You can always question if you are overspending on rent as well

Posted by slackster
Houston
Member since Mar 2009
91836 posts
Posted on 1/20/16 at 3:32 pm to
quote:

Bought first house for 100k with 0 down. Stayed 3 years, sold for 118,500. Pocketed 10k Built house for 343k Put 10% down. We afford the shite out of it and do just fine. So I guess we are rule breakers.


Jesus some of you swear this is some kind of personal attack against your lifestyle.

I'm aware of the fact that things can still work out fine when you're putting down less than 20%, but that doesn't change the fact that it is not a sound financial strategy. You can have success story after success story since 2009, but let's not ignore what happened then. The idea that you'll always get more for your house than you paid is a bit foolish.
Posted by KG6
Member since Aug 2009
10920 posts
Posted on 1/20/16 at 3:33 pm to
quote:


Maybe someone really wanted a house and didn't have the savings at the time to put 20% down?


I really want a Porche right now, and I can afford an extra $2500 a month note technically. I mean I wouldn't starve. Doesn't make it a good financial decision. It would be "risky".

Especially when the value of the house could easily swing 3% and you would be upside down in a time when you really need to offload the house. You can get evicted if you can't pay rent. Not so easy if you can't pay your house note.
Posted by slackster
Houston
Member since Mar 2009
91836 posts
Posted on 1/20/16 at 3:36 pm to
quote:

I don't understand how that is extremely risky if you can easily afford the mortgage payment.

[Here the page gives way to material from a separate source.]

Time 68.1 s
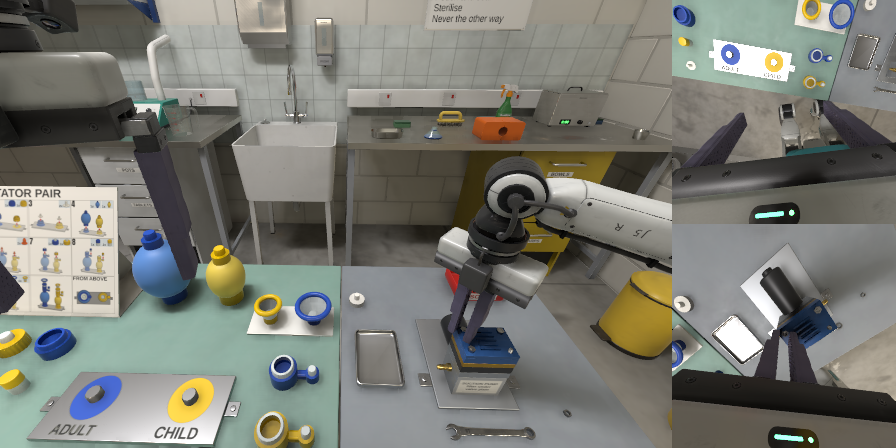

If you CAN afford to put 20% down, furnish the house, and maintain an emergency fund, you should do so.

If you CANNOT afford to do that, there are other options, but the first one you should explore is a cheaper house.

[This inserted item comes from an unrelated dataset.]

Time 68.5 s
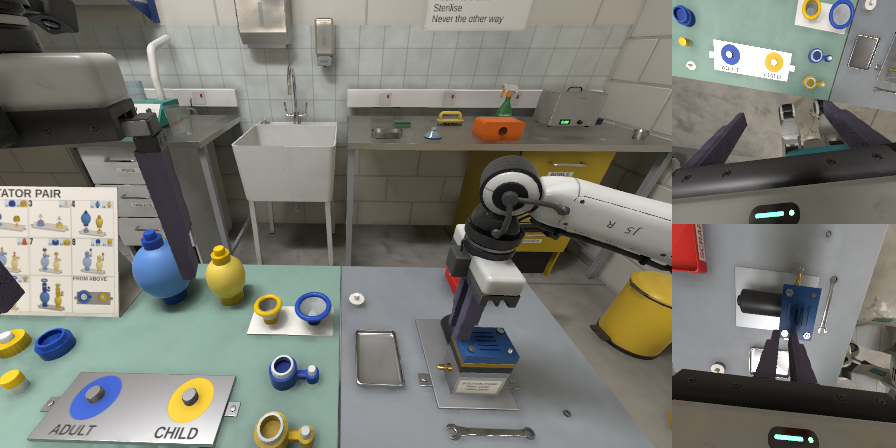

If you do make bad decisions during the bubble you won't know it until it bursts.

Putting down 20% is sound financial advice. Not putting down 20% isn't necessarily a terribly decision, but you have to judge that decision on a case by case basis. That is all.
Posted by Salmon
I helped draft the email
Member since Feb 2008
86033 posts
Posted on 1/20/16 at 3:37 pm to
quote:

Putting down 20% is sound financial advice. Not putting down 20% isn't necessarily a terribly decision, but you have to judge that decision on a case by case basis. That is all.

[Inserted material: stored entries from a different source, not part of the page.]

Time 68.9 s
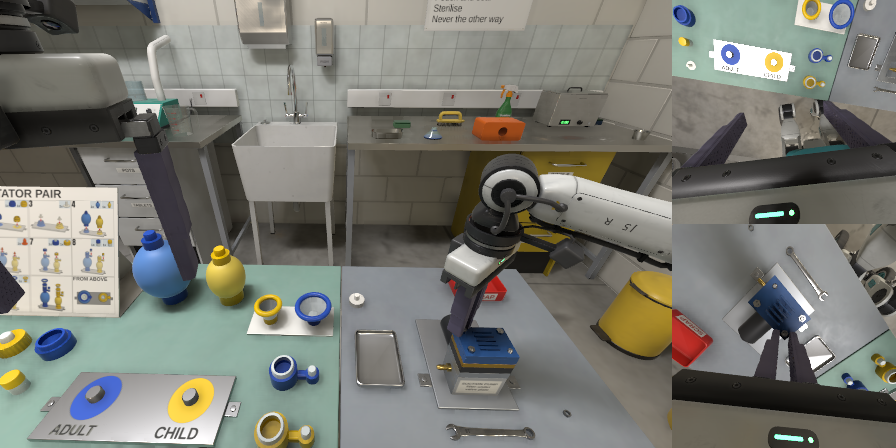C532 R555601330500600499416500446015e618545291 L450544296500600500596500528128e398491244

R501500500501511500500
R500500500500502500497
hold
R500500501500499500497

I think most agree with this

it was the "if you can't put 20% down, you can't afford the house" line that got all the jimmies rustled
Posted by yellowfin
Coastal Bar
Member since May 2006
98924 posts
Posted on 1/20/16 at 3:39 pm to
I remember back in 07ish when mortgages were can't lose because houses always go up in value....but then they didn't



you put 3% down on a 300k house and lose your job a year later

what if that house is no longer worth 300k?
even if you can get your money back you'll still have to come out of pocket to sell after fees
that's hard to do with no job
Posted by ladytiger118
Member since Aug 2009
20922 posts
Posted on 1/20/16 at 3:39 pm to
And looking at just the kitchen, it needs to be gutted & renovated...

If the whole house needs to be redone then you're looking at a $30-50k remodel on top of that purchase price.
Posted by lsupride87
Member since Dec 2007
111112 posts
Posted on 1/20/16 at 3:39 pm to
quote:

I don't understand how that is extremely risky if you can easily afford the mortgage payment.